By: Sean Crose
One of the strangest things about being a fight fan is that you’re able to remember the details. I’ll never forget tearing open the Waterbury paper at ten years of age to read about the first Leonard-Duran fight, or hearing kids on the school bus griping about the second. I was in the car with my father when I learned Holmes had dropped Cooney in the second round, and still remember the smile on my old man’s face that let me know Hagler had defeated Hearns the night before. And of course, everyone who saw it probably recalls where they were when James “Buster” Douglas knocked out the seemingly invincible Mike Tyson.
Yet some fights are better remembered than others. Few would argue, for instance, that Evander Holyfield’s conquest of Douglas was a hallmark moment for the sport of boxing. Douglas showed up out of shape, after all, apparently having drained himself of discipline preparing for the Tyson bout half a year earlier. Holyfield subsequently made quick and easy work of him. Still, the Douglas-Holyfield match, which went down – wait for it – three decades ago this weekend, was an enormous deal at the time.
For starters, fans wanted to know if the victory over Tyson was just a fluke, or if Douglas – who everyone knew was quite talented – was ready to prove himself as more than a one hit wonder. Fans also wanted to see if Holyfield, who even at the time had people longing for a match between he and Tyson, could cut it as a true heavyweight (the man had been a cruiserweight, after all). Plus, of course, there was the shadow of Tyson and promoter Don King looming large over the entire affair.

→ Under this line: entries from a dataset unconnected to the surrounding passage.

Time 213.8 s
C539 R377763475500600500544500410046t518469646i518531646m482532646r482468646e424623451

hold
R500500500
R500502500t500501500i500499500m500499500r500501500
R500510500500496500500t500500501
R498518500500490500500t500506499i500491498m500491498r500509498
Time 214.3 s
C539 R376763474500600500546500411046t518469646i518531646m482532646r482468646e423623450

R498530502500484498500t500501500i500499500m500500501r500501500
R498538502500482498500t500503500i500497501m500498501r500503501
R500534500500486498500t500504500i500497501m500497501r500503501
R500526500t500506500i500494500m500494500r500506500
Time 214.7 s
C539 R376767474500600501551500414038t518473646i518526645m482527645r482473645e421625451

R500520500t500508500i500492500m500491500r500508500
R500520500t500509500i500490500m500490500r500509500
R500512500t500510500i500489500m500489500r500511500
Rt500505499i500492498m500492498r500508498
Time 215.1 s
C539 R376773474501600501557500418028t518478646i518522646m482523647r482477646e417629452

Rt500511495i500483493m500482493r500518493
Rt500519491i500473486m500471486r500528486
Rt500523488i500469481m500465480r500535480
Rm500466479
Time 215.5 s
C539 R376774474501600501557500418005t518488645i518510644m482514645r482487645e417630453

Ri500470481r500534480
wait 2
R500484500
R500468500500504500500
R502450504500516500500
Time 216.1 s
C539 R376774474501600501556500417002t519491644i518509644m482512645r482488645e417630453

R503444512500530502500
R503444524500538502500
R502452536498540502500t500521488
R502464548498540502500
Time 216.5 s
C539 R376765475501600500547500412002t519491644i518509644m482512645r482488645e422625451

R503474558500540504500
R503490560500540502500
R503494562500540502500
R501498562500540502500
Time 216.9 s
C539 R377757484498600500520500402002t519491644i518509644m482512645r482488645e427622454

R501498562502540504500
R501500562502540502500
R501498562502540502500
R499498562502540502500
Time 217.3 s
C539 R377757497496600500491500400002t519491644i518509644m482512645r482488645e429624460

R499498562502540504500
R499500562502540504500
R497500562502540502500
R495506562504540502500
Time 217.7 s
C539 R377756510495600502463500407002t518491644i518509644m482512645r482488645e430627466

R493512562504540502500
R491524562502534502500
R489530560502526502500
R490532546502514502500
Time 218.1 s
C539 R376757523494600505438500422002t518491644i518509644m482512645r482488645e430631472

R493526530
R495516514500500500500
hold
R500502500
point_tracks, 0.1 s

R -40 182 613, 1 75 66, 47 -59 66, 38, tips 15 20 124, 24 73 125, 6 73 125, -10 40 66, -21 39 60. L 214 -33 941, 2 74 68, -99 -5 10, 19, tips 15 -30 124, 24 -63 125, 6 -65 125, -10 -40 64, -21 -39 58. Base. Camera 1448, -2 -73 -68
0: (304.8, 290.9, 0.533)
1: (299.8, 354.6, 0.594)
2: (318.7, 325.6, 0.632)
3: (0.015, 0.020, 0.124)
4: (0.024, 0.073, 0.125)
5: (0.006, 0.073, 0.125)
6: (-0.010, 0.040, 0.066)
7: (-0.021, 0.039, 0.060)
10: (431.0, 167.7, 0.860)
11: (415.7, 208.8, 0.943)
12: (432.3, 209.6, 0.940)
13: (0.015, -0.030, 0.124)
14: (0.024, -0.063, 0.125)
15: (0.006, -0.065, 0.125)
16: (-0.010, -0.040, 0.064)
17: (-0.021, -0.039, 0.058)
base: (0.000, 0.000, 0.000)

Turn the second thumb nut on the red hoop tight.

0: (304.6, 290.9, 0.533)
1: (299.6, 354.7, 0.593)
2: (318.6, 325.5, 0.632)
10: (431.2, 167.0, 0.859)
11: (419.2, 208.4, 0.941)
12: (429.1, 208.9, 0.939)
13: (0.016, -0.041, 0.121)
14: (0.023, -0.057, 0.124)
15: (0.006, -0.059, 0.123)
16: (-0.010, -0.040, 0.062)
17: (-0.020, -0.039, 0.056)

One can only wonder how the heavyweight division would have turned out had Douglas actually prepared for his first title defense. How would the man who had beaten Tyson handle himself against the young, rising, and very hungry Holyfield? The world will never know because that Douglas didn’t show up to fight Holyfield in Vegas that night. The weigh in said it all. Holyfield looked as game as could be while Douglas looked…just plain out of shape. The fight was over before it began, and everybody seemed to know it.
I remember holding out hope, though, as we made our way to my friend Fred’s place in Springfield that night. A group of us were getting together for the throwdown, much as young people get together for big fights today. Perhaps, I felt, just perhaps, the flabby champion would have enough in his arsenal to pull it off. He didn’t. By the third round, Holyfield, who was in the shape of a chiseled statue, had his man down and out. Many argued afterward that Douglas didn’t even try to beat the count. The whole thing, in short, was a letdown.
Looking back at it all thirty years later, though, I still think it’s worth putting the brief, one sided battle in perspective for more than just the sake of my personal nostalgia. For Douglas did indeed prove that night that his incredible success over Tyson was a fluke, after all. Had he trained and performed better against Holyfield, or even successfully defended his title for that matter, things would have been different as the glorious 90s got into full swing. Instead, he allowed the decade, as well as the sport, to quickly move along without him.
As for Holyfield, the night of October 25th, 1990 was the beginning of a truly great heavyweight run, one that saw the Atlanta native more than earn himself a position as a Hall of Fame fighter. Holyfield is well regarded as one of the greats of a great era, and it all began with his knockout of Douglas, the man who, for whatever reason, couldn’t steel himself for two major heavyweight battles in a row.